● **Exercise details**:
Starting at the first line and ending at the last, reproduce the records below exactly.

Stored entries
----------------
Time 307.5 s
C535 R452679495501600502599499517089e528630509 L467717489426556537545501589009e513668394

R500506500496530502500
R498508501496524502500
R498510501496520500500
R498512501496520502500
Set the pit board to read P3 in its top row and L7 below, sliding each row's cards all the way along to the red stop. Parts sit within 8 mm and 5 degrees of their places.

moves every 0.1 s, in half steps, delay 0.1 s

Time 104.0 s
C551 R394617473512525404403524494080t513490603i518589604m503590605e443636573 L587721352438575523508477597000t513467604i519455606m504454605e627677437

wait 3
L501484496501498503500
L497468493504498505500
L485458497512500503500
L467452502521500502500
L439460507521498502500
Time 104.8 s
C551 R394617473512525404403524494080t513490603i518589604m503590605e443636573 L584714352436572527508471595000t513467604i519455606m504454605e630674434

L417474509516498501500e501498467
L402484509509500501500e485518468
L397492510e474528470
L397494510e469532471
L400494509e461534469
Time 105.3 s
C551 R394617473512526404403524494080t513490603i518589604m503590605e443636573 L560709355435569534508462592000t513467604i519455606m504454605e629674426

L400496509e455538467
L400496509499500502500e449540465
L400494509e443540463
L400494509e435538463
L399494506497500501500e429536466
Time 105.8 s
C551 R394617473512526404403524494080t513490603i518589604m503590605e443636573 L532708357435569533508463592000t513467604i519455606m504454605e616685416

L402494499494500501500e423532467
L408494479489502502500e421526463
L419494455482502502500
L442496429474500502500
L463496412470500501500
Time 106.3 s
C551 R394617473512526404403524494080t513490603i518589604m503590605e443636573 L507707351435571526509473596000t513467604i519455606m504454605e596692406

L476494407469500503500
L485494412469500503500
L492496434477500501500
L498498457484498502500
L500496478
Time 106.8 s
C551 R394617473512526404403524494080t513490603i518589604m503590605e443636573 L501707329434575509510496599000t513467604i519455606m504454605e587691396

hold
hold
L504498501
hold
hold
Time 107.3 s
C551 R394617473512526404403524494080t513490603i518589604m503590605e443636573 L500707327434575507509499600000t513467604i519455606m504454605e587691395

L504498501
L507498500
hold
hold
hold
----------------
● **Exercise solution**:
Time 307.5 s
C535 R452679495501600502599499517089e528630509 L467717489426556537545501589009e513668394

R500506500496530502500
R498508501496524502500
R498510501496520500500
R498512501496520502500
Set the pit board to read P3 in its top row and L7 below, sliding each row's cards all the way along to the red stop. Parts sit within 8 mm and 5 degrees of their places.

moves every 0.1 s, in half steps, delay 0.1 s

Time 104.0 s
C551 R394617473512525404403524494080t513490603i518589604m503590605e443636573 L587721352438575523508477597000t513467604i519455606m504454605e627677437

wait 3
L501484496501498503500
L497468493504498505500
L485458497512500503500
L467452502521500502500
L439460507521498502500
Time 104.8 s
C551 R394617473512525404403524494080t513490603i518589604m503590605e443636573 L584714352436572527508471595000t513467604i519455606m504454605e630674434

L417474509516498501500e501498467
L402484509509500501500e485518468
L397492510e474528470
L397494510e469532471
L400494509e461534469
Time 105.3 s
C551 R394617473512526404403524494080t513490603i518589604m503590605e443636573 L560709355435569534508462592000t513467604i519455606m504454605e629674426

L400496509e455538467
L400496509499500502500e449540465
L400494509e443540463
L400494509e435538463
L399494506497500501500e429536466
Time 105.8 s
C551 R394617473512526404403524494080t513490603i518589604m503590605e443636573 L532708357435569533508463592000t513467604i519455606m504454605e616685416

L402494499494500501500e423532467
L408494479489502502500e421526463
L419494455482502502500
L442496429474500502500
L463496412470500501500
Time 106.3 s
C551 R394617473512526404403524494080t513490603i518589604m503590605e443636573 L507707351435571526509473596000t513467604i519455606m504454605e596692406

L476494407469500503500
L485494412469500503500
L492496434477500501500
L498498457484498502500
L500496478
Time 106.8 s
C551 R394617473512526404403524494080t513490603i518589604m503590605e443636573 L501707329434575509510496599000t513467604i519455606m504454605e587691396

hold
hold
L504498501
hold
hold
Time 107.3 s
C551 R394617473512526404403524494080t513490603i518589604m503590605e443636573 L500707327434575507509499600000t513467604i519455606m504454605e587691395

L504498501
L507498500
hold
hold
hold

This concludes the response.